EMMA検査は子宮内膜の細菌バランス全体(主にLactobacillus優位かどうか)を調べます。ALICE検査は慢性子宮内膜炎を引き起こす病原菌の有無を調べます。同じ検体で同時に実施することが多いです。
Q2. 何回移植失敗したら受けるべきですか?
一般的には2〜3回の移植失敗後(反復着床不全)から検討されることが多いです。ただし担当医が初回前から推奨する場合もあります。
Q3. ALICE陽性の場合どのような治療になりますか?
検出された菌に対応した抗菌薬による治療が行われます。治療後に再検査で陰性確認をしてから移植に進むケースが一般的です。

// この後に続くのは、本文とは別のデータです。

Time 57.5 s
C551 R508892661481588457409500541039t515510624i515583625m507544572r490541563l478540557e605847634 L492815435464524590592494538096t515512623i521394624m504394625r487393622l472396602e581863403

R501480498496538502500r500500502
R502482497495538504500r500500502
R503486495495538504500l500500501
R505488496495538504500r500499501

Q4. EMMA/ALICE検査はERA検査と一緒に受けることができますか?
可能です。ERAとEMMA/ALICEをセットにした「TRIO検査」として提供しているクリニックもあります。同一採取検体で3つの検査を実施するため、効率的です。
Q5. 検査結果が正常でも着床しないことはありますか?
あります。着床不全の原因はマイクロバイオームだけではなく、胚の染色体異常・子宮形態異常・免疫学的異常など多因子です。EMMA/ALICE検査が正常でも他の検査・治療を並行して検討することが重要です。
まとめ
EMMA/ALICE検査は、子宮内膜のマイクロバイオームと慢性子宮内膜炎を遺伝子レベルで評価できる検査です。費用は6万〜10万円程度(保険適用外)で、反復着床不全を経験した方に特に有用とされています。検査結果によっては抗菌薬やプロバイオティクスによる治療が行われ、着床環境の改善が期待できます。担当医と相談の上、自分の状況に合った検査計画を立てることが重要です。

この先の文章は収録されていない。